Drinking wine
Sticky Rice was the beginning. Belcher also went in on a New Orleans-style place on Ninth Street NW called the 1905 Bistro and Bar. He invested in another Sticky Rice location in Baltimore, the pie shop and several food trucks.
He seemed to thrive on the demanding rhythms of the restaurant life. Asked by a blogger what inspired him to open a restaurant, Belcher replied: “I was hanging something in the bathroom and stood on the toilet. I slipped off and hit my head. I had a vision of tater tots . . . the rest is history.”
At various points, he mentioned past struggles with alcohol and drugs. But he remained sober, at least until 2010, when a business partner noticed him ordering wine.

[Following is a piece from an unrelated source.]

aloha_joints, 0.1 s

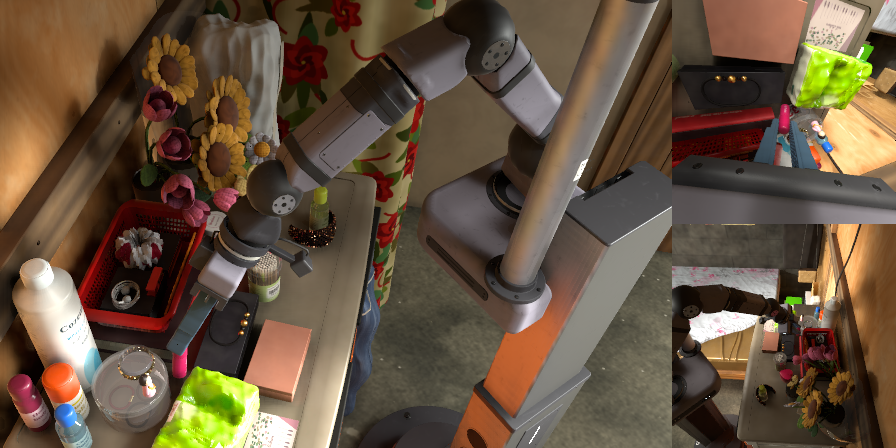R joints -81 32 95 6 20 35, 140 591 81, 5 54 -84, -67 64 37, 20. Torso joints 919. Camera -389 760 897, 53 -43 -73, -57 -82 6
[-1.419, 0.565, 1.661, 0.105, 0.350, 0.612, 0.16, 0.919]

“I said, ‘Joey, did something change?’ ” said Tony Dundas-Lucca, his partner at 1905. Belcher explained that he had been in Europe on vacation, visiting vineyards, and had “decided he wanted to try wine and see how it went.”

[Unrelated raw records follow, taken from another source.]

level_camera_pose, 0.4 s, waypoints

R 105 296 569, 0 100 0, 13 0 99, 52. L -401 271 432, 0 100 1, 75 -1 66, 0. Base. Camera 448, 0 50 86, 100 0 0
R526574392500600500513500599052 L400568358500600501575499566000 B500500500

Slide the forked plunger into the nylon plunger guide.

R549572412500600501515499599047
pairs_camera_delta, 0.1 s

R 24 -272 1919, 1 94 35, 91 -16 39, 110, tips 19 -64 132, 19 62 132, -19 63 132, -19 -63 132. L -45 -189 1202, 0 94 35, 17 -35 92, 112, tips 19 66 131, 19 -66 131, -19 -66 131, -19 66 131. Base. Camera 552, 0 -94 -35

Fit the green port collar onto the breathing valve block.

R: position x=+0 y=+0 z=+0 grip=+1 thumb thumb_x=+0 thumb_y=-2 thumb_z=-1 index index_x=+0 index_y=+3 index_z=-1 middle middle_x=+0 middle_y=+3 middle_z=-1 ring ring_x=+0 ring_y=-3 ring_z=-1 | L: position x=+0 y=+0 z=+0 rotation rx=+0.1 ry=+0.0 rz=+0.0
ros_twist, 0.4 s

By then his sister, Mimi Belcher, had focused her work on studying cocaine addiction at NIH. When she heard that her brother was drinking again, she confronted him.

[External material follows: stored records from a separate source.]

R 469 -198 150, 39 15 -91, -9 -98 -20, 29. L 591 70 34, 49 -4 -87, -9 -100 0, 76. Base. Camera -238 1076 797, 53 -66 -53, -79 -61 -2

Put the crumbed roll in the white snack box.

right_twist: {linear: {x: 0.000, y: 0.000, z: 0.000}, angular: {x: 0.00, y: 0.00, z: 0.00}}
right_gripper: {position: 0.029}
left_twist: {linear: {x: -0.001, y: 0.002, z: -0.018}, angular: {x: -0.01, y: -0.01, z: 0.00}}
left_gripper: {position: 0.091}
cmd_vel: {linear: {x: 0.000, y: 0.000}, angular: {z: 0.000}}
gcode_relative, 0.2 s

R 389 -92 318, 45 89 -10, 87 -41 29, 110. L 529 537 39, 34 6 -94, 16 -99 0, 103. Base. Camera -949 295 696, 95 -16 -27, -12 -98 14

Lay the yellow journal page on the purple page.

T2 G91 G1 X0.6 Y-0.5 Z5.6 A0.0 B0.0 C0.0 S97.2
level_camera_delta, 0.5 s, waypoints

“What makes you think you can control this?” she asked.
Last June, she confronted him again. If he was using drugs and drinking, she recalled texting, “please remember what this did to your family.” In his response, Mimi Belcher said, Joey admitted to smoking pot and taking LSD on occasion. But, he insisted: “I have everything under control.”
Schwartz wasn’t so sure, warning Dianna Townsend, Belcher’s girlfriend: “If Joey isn’t sober, all bets are off for you and for him. You need to know that Joey Belcher is first and foremost an alcoholic and drug addict of the worst kind.”
His parents realized he was drinking again two months ago, when he showed up late for Thanksgiving, and they smelled alcohol on his breath.
“Be careful, you’re playing with fire,” his father told him.
“I’m okay,” Joey replied.
On the last weekend of his life, Belcher celebrated “Bananarchy,” an annual free-rolling festival in which participants dress up in banana costumes and bar-hop. Belcher’s apartment mate, Groeschel, urged Belcher to refrain from drinking that Saturday, Dec. 15, because he had just gotten over a severe flu.
He didn’t listen. At 2 a.m. on Sunday, he was at Jimmy Valentine’s, a bar on Bladensburg Road NE, said David Hemperly, a friend who lives in Belcher’s building and who was there.
At 6 a.m., after apparently never sleeping, he brought people to the apartment of another friend, Dianna Loevner, who has worked at Sticky Rice. The party went on. At one point, she said, they went to a supermarket to buy champagne and beer, and the person ahead of them in line did not have the money to cover the groceries. Belcher paid the bill.